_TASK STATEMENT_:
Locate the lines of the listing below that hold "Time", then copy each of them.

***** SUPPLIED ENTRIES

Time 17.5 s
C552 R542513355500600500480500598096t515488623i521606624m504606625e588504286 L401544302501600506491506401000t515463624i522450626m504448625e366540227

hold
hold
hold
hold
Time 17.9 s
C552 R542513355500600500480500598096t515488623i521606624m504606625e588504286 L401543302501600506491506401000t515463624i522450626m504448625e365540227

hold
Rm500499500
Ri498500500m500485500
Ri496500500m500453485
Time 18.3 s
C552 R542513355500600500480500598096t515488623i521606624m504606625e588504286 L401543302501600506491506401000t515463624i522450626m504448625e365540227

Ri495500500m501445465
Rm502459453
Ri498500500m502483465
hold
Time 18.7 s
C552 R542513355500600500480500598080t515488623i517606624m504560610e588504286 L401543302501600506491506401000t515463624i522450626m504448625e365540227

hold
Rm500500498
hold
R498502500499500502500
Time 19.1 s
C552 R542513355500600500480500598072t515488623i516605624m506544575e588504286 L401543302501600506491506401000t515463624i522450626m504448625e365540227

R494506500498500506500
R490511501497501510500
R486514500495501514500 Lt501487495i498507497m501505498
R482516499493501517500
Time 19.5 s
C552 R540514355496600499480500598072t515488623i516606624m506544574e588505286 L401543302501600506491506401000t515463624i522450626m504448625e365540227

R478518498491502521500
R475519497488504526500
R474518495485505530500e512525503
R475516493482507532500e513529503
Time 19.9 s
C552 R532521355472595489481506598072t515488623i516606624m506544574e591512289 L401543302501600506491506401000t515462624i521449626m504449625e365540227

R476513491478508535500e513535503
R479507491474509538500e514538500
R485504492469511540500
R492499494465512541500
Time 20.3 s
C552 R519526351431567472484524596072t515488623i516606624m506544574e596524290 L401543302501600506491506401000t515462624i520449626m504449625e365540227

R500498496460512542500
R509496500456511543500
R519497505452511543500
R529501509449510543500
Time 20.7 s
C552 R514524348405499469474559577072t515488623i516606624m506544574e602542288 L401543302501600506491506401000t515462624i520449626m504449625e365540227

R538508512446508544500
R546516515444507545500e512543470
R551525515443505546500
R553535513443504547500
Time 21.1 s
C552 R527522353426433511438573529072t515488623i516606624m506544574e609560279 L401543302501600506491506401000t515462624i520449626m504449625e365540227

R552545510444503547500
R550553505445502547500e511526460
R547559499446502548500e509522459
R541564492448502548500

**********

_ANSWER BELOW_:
Time 17.5 s
Time 17.9 s
Time 18.3 s
Time 18.7 s
Time 19.1 s
Time 19.5 s
Time 19.9 s
Time 20.3 s
Time 20.7 s
Time 21.1 s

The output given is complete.